Not really. Braga was writing timey-wimey stories
long before Moffat wrote "Continuity Errors," though Moffat is a vastly more talented writer than Braga. But timey-wimey-ness isn't why I compared Moffat and Braga in my blog post.
Rather, I felt that "The Impossible Astronaut" aped a narrative structure that Braga pioneered on
Star Trek: Enterprise, where Braga eschewed the traditional five act structure common to television drama; rather than having rising tension and incident, ending each act (which coincides with the commerical break) on a dramatic note to hook the audience, Braga would structure his scripts so that there was no narrative momentum and no rising tension, and the story beats would be muted. And that's what bothered me about "The Impossible Astronaut"; there are events that happen, but they don't develop the narrative and push it forward, and the episode gives us no pay offs. When I describe "The Impossible Astronaut" as "incidentless," that's what I mean.
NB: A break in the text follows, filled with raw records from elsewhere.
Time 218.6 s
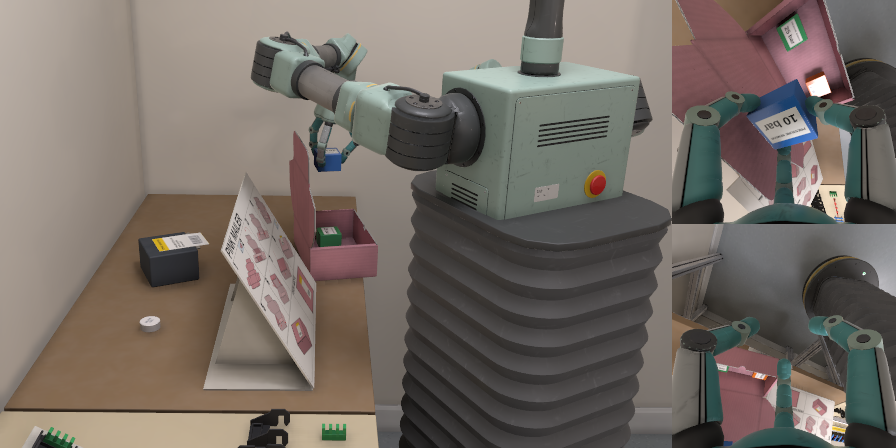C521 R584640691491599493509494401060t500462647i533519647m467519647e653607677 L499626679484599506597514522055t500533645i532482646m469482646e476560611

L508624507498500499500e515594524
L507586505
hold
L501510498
It's a two-parter for crying out loud. Can't really judge a two-parter based on the first part alone.
I disagree, because there are some things that the script could have and should have done that it didn't.
Over on Gallifrey Base, someone quotes Moffat as saying during
Confidential that "What the Silents represent is a far, far bigger deal." Really? I wish Moffat had gone to some effort in
this episode to make the Silents
any sort of deal. As it is, other than vaporizing Joy, they're just creepy aliens with a cool power.
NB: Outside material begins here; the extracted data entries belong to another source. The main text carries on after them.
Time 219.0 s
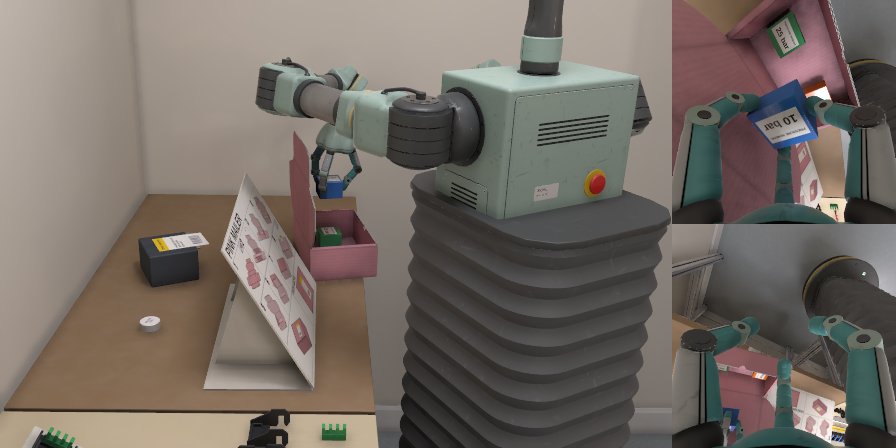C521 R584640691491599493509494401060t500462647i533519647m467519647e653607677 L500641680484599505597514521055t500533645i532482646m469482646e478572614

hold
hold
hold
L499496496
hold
Yes, it is a clever narrative conceit to have a "big bad" that the audience knows about but the characters don't, which is why I'm coming around to the idea that Moffat really needed to end the episode with the characters unambiguously recognizing and remembering the Silents rather than Amy shooting at a space-suited girl. (Which, by the way, I'm
not convinced is real -- a little girl wouldn't fit in that suit.)
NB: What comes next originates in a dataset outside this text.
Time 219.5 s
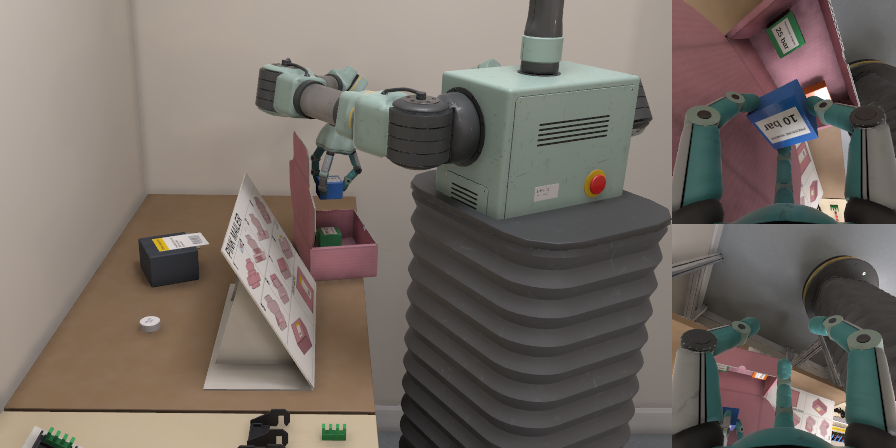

As it is, the more I think about this episode, the more I feel like it was a wasted hour. I don't feel like the story has
started yet. And that makes me think about the classic piece of editorial advice -- if your story starts on page ten, you throw out pages one through nine. They may be cool scenes, they may have fantastic character moments, you may have had a blast writing them, but if they're not in service to your plot, they're unwanted, unnecessary, and useless. And at the end of "The Impossible Astronaut," I'm not sure what the hell the plot is. Who are the antagonists? What do they want? What are our protagonists doing to thwart them? You can't answer any of those three questions at the end of "The Impossible Astronaut" based solely on what we see in the episode. You can't even prove that the Silents are the antagonists. Even Brannon Braga, at his absolute
worst, didn't write a script as formless as this.